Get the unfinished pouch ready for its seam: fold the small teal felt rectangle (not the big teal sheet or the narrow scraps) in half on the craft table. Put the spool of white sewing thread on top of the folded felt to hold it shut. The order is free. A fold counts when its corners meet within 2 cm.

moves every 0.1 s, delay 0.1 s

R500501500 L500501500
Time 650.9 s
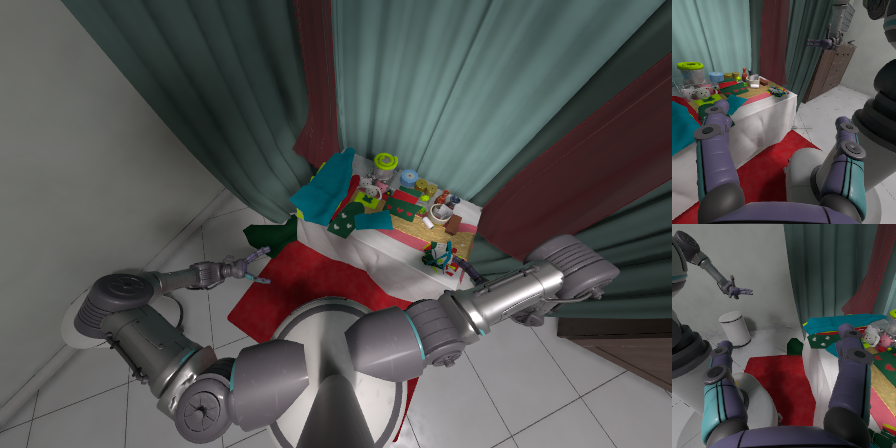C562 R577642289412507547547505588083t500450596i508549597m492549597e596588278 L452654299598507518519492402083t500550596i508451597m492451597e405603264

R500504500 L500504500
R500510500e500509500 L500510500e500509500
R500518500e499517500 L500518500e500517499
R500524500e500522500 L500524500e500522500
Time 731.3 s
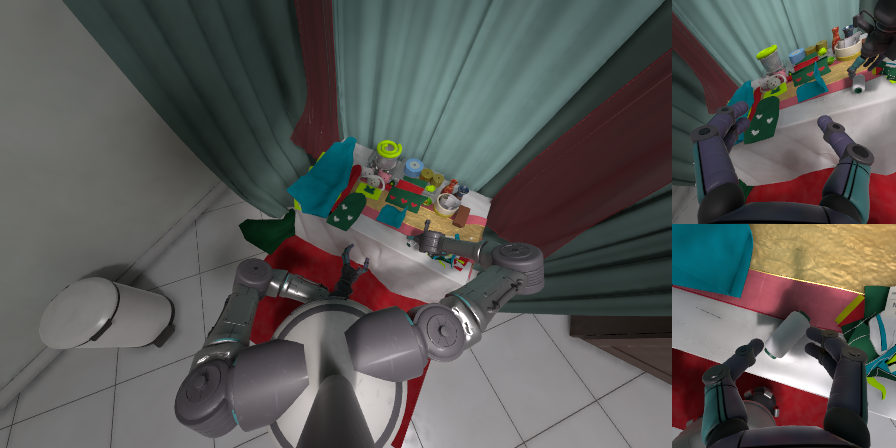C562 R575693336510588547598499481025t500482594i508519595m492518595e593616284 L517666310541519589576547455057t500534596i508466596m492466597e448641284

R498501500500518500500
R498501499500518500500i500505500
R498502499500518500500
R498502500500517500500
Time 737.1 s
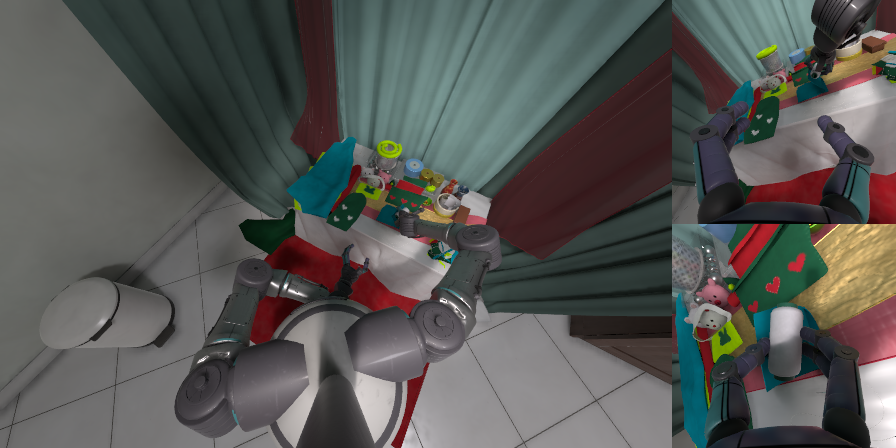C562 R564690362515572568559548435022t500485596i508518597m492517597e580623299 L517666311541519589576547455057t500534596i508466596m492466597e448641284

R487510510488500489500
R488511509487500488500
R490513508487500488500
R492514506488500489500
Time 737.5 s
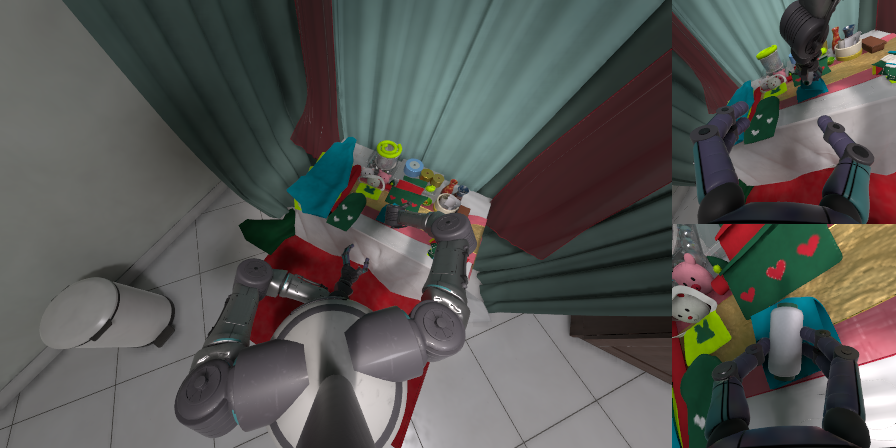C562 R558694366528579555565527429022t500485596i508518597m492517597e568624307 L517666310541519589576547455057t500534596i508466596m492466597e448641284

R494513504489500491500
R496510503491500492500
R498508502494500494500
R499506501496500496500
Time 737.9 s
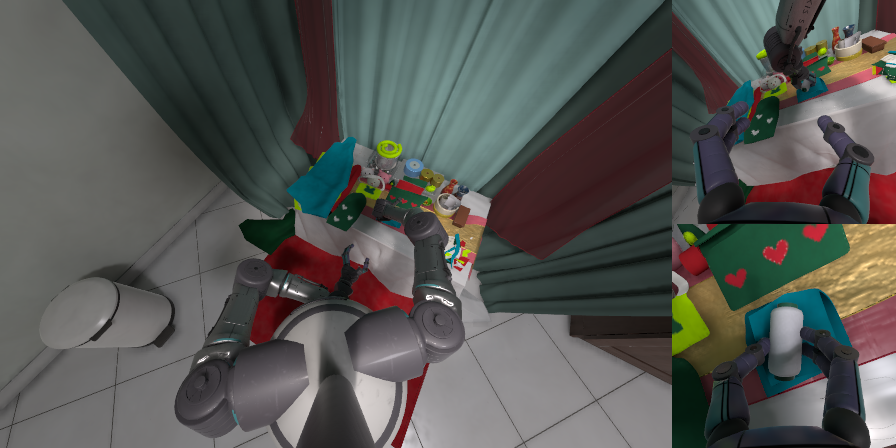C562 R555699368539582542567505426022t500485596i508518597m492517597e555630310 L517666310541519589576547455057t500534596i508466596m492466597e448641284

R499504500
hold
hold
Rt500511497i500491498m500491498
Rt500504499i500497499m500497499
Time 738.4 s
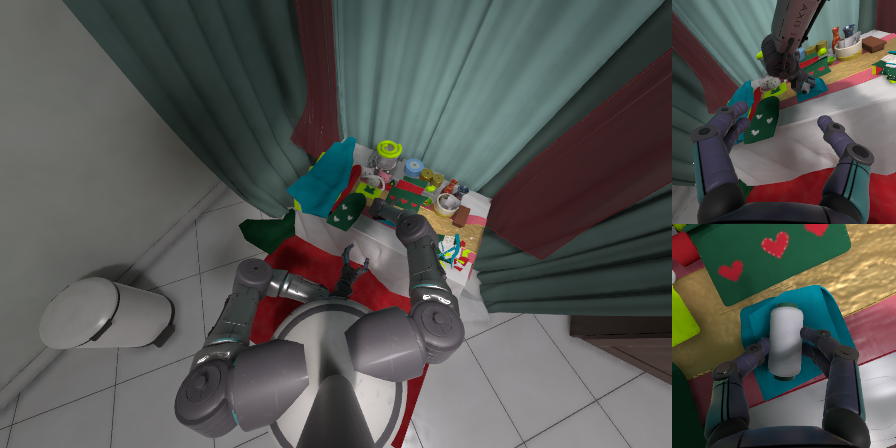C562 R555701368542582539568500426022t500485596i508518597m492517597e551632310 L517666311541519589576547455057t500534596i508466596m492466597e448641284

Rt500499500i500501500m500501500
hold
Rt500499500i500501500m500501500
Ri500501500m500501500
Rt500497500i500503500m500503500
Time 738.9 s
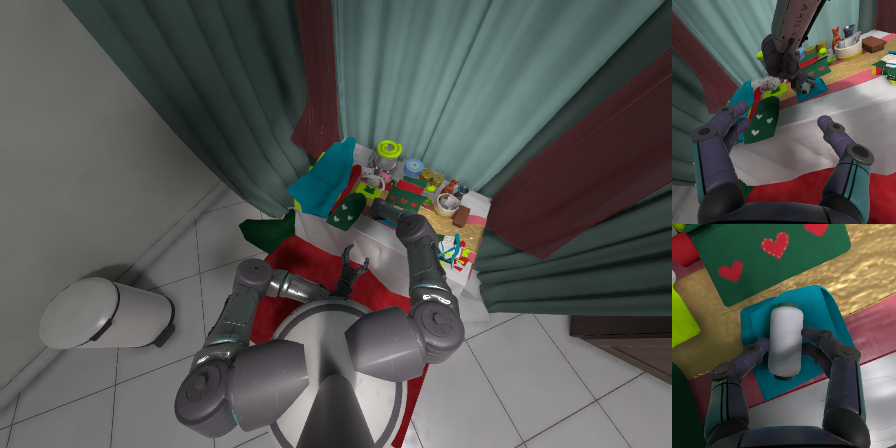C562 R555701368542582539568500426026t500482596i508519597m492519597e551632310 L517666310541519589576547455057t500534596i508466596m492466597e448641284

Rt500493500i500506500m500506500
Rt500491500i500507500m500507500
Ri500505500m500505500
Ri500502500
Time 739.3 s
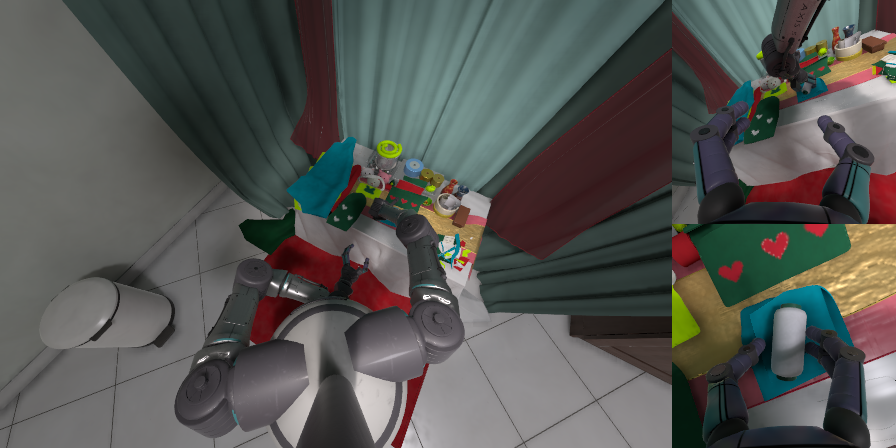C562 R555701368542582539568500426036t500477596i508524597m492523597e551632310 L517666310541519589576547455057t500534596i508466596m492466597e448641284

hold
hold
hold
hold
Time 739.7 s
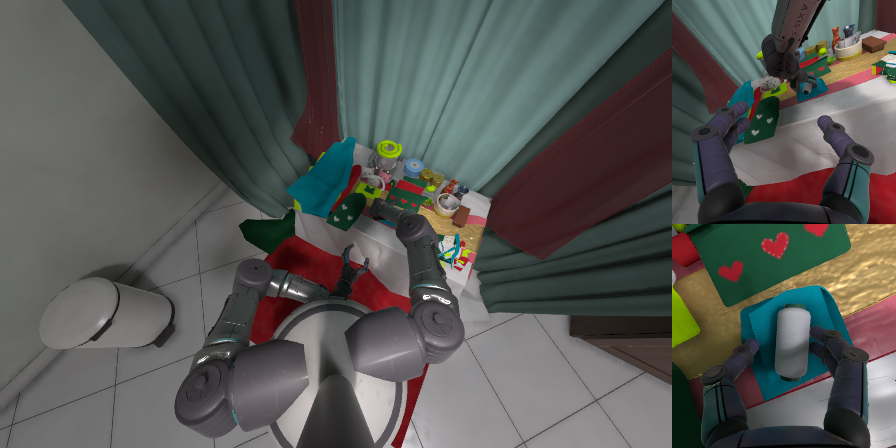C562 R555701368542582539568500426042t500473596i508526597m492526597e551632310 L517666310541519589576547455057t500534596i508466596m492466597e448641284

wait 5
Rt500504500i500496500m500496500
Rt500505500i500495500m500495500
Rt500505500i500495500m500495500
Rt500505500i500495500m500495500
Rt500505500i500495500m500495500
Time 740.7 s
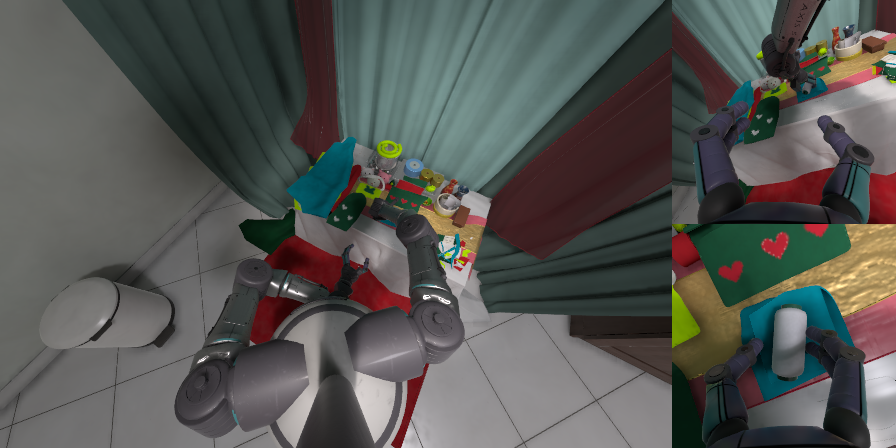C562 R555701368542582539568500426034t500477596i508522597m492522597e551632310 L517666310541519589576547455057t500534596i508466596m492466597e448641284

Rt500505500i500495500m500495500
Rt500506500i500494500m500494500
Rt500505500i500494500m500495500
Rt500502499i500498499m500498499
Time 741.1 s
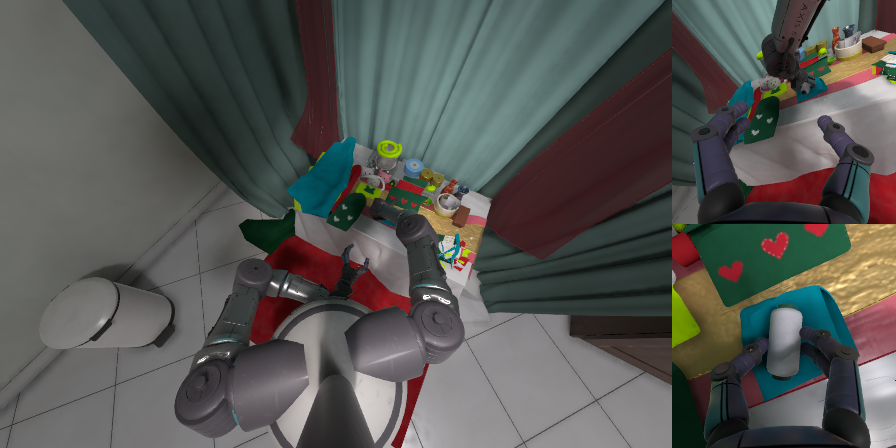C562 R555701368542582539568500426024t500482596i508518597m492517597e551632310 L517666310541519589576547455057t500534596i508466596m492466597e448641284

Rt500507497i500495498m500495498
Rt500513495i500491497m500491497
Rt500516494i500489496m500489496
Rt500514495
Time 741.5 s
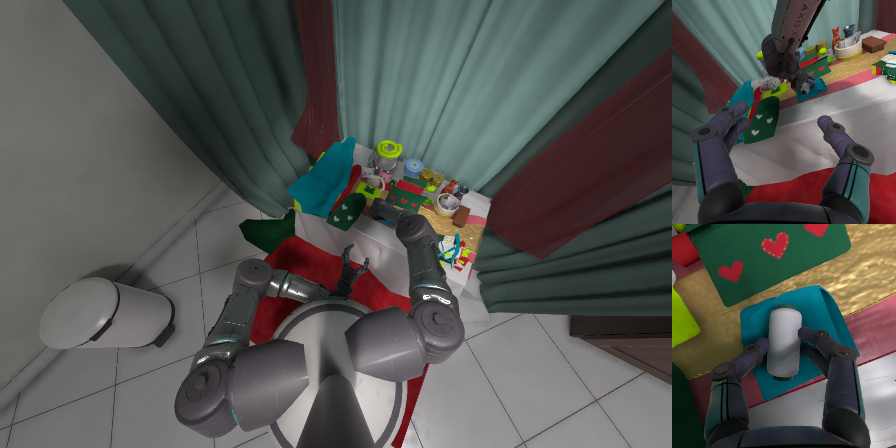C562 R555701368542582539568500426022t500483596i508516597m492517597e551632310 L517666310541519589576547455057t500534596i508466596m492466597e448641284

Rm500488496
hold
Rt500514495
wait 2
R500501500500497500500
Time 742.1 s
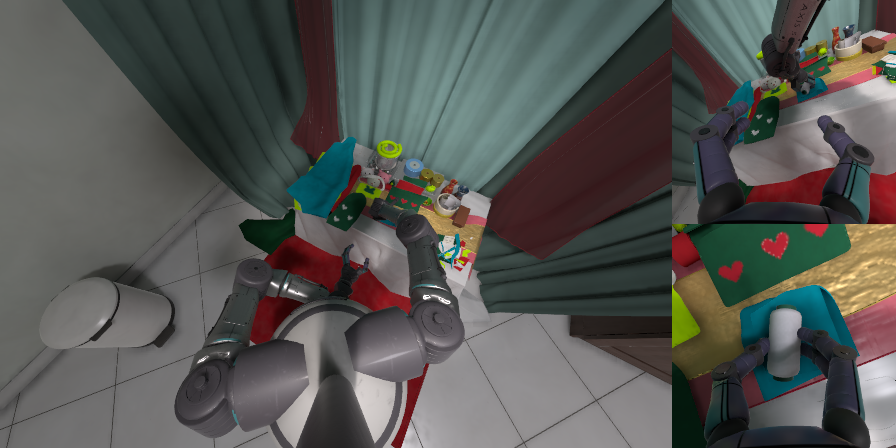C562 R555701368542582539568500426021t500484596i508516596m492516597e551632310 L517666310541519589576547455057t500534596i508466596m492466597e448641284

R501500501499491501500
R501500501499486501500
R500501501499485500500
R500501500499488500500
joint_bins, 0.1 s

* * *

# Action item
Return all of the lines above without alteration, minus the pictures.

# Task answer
Get the unfinished pouch ready for its seam: fold the small teal felt rectangle (not the big teal sheet or the narrow scraps) in half on the craft table. Put the spool of white sewing thread on top of the folded felt to hold it shut. The order is free. A fold counts when its corners meet within 2 cm.

moves every 0.1 s, delay 0.1 s

R500501500 L500501500
Time 650.9 s
C562 R577642289412507547547505588083t500450596i508549597m492549597e596588278 L452654299598507518519492402083t500550596i508451597m492451597e405603264

R500504500 L500504500
R500510500e500509500 L500510500e500509500
R500518500e499517500 L500518500e500517499
R500524500e500522500 L500524500e500522500
Time 731.3 s
C562 R575693336510588547598499481025t500482594i508519595m492518595e593616284 L517666310541519589576547455057t500534596i508466596m492466597e448641284

R498501500500518500500
R498501499500518500500i500505500
R498502499500518500500
R498502500500517500500
Time 737.1 s
C562 R564690362515572568559548435022t500485596i508518597m492517597e580623299 L517666311541519589576547455057t500534596i508466596m492466597e448641284

R487510510488500489500
R488511509487500488500
R490513508487500488500
R492514506488500489500
Time 737.5 s
C562 R558694366528579555565527429022t500485596i508518597m492517597e568624307 L517666310541519589576547455057t500534596i508466596m492466597e448641284

R494513504489500491500
R496510503491500492500
R498508502494500494500
R499506501496500496500
Time 737.9 s
C562 R555699368539582542567505426022t500485596i508518597m492517597e555630310 L517666310541519589576547455057t500534596i508466596m492466597e448641284

R499504500
hold
hold
Rt500511497i500491498m500491498
Rt500504499i500497499m500497499
Time 738.4 s
C562 R555701368542582539568500426022t500485596i508518597m492517597e551632310 L517666311541519589576547455057t500534596i508466596m492466597e448641284

Rt500499500i500501500m500501500
hold
Rt500499500i500501500m500501500
Ri500501500m500501500
Rt500497500i500503500m500503500
Time 738.9 s
C562 R555701368542582539568500426026t500482596i508519597m492519597e551632310 L517666310541519589576547455057t500534596i508466596m492466597e448641284

Rt500493500i500506500m500506500
Rt500491500i500507500m500507500
Ri500505500m500505500
Ri500502500
Time 739.3 s
C562 R555701368542582539568500426036t500477596i508524597m492523597e551632310 L517666310541519589576547455057t500534596i508466596m492466597e448641284

hold
hold
hold
hold
Time 739.7 s
C562 R555701368542582539568500426042t500473596i508526597m492526597e551632310 L517666310541519589576547455057t500534596i508466596m492466597e448641284

wait 5
Rt500504500i500496500m500496500
Rt500505500i500495500m500495500
Rt500505500i500495500m500495500
Rt500505500i500495500m500495500
Rt500505500i500495500m500495500
Time 740.7 s
C562 R555701368542582539568500426034t500477596i508522597m492522597e551632310 L517666310541519589576547455057t500534596i508466596m492466597e448641284

Rt500505500i500495500m500495500
Rt500506500i500494500m500494500
Rt500505500i500494500m500495500
Rt500502499i500498499m500498499
Time 741.1 s
C562 R555701368542582539568500426024t500482596i508518597m492517597e551632310 L517666310541519589576547455057t500534596i508466596m492466597e448641284

Rt500507497i500495498m500495498
Rt500513495i500491497m500491497
Rt500516494i500489496m500489496
Rt500514495
Time 741.5 s
C562 R555701368542582539568500426022t500483596i508516597m492517597e551632310 L517666310541519589576547455057t500534596i508466596m492466597e448641284

Rm500488496
hold
Rt500514495
wait 2
R500501500500497500500
Time 742.1 s
C562 R555701368542582539568500426021t500484596i508516596m492516597e551632310 L517666310541519589576547455057t500534596i508466596m492466597e448641284

R501500501499491501500
R501500501499486501500
R500501501499485500500
R500501500499488500500
joint_bins, 0.1 s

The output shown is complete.